If [itex]f:\mathbb{R}\to\mathbb{R}[/itex] and [itex]g:\mathbb{R}\to\mathbb{R}[/itex] are continuous functions show that:

(a) the graph of [itex]f[/itex], [itex]\{(x,f(x)) : x\in\mathbb{R} \}[/itex] is a closed subset of [itex]\mathbb{R}^2[/itex].

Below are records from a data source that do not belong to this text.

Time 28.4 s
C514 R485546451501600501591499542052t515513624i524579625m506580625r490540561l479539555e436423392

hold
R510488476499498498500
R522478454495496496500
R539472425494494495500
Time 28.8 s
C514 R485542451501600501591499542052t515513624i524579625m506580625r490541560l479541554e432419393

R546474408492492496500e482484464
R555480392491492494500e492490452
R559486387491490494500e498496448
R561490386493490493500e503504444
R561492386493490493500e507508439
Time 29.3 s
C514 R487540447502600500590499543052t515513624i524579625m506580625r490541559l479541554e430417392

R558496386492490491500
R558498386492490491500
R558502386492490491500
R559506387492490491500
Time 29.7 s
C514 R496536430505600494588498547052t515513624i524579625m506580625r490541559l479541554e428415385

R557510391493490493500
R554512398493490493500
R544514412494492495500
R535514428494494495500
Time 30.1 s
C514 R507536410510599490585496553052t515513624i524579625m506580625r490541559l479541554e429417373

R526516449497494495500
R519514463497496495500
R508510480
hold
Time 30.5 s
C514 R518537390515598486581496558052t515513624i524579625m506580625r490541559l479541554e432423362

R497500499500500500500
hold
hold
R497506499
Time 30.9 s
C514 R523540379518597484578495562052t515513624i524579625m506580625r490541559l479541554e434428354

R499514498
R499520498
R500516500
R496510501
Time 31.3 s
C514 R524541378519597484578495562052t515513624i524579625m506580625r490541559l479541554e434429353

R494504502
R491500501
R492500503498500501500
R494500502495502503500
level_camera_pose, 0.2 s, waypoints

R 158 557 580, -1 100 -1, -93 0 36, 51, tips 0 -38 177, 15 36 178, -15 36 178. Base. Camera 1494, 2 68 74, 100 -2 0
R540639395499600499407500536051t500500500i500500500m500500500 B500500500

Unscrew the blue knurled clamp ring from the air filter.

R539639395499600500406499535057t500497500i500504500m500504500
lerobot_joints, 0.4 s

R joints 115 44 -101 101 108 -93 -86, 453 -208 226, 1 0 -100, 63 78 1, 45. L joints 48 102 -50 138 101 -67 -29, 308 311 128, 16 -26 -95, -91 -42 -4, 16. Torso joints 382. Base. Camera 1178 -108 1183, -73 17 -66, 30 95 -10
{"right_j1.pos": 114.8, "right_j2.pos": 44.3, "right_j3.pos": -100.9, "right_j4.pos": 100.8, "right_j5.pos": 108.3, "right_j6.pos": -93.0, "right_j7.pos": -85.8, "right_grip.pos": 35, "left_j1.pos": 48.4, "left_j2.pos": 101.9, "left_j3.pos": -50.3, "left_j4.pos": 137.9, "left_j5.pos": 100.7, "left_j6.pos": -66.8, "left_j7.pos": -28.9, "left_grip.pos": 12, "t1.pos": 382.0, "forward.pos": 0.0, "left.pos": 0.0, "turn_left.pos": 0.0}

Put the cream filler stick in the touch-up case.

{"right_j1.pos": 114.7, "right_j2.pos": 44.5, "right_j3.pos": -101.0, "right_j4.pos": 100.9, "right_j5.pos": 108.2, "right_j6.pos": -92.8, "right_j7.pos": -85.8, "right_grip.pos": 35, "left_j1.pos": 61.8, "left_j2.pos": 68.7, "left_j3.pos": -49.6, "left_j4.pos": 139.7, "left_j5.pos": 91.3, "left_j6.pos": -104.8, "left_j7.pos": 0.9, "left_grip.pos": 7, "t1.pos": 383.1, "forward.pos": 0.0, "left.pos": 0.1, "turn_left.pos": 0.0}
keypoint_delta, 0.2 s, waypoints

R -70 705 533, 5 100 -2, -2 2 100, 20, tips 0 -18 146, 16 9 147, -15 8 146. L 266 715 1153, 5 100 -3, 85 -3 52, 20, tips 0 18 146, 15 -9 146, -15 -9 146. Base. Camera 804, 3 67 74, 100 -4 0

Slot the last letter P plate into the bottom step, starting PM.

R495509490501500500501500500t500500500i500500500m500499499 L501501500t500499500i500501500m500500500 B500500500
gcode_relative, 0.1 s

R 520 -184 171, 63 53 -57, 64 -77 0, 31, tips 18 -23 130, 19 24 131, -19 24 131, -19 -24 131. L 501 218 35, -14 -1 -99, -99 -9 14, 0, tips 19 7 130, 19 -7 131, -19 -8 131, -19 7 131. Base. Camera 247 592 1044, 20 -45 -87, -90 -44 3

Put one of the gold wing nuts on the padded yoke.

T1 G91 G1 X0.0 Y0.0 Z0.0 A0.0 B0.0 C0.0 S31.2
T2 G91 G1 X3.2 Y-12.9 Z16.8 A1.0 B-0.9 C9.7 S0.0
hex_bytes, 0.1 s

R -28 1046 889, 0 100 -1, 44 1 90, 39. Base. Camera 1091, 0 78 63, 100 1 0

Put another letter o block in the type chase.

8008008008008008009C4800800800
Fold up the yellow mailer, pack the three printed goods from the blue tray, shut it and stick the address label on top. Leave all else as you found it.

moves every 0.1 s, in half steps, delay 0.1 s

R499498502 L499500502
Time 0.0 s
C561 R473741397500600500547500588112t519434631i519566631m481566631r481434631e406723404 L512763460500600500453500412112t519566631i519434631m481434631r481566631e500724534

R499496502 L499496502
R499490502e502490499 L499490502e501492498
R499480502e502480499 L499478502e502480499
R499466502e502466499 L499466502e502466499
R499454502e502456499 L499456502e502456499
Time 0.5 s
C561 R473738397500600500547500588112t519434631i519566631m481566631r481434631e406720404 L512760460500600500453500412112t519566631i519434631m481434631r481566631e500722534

(b) [itex]\{ (x,f(x),g(x)) : x\in \mathbb{R} \}[/itex] is a closed subset of [itex]\mathbb{R}^3[/itex].

The Attempt at a Solution



I've done (a): the graph can be written as [itex]\{ (x,y) \in \mathbb{R}^2: y-f(x) = 0 \}[/itex] so we can use preimages:

Considering the function [itex]F : \mathbb{R}^2 \to \mathbb{R}[/itex] defined [itex]F(x,y) = y-f(x)[/itex]; [itex]F[/itex] is continuous and the graph of [itex]f[/itex] is the preimage [itex]F^*(0)[/itex] and since [itex]\{0\}[/itex] is closed so is the graph.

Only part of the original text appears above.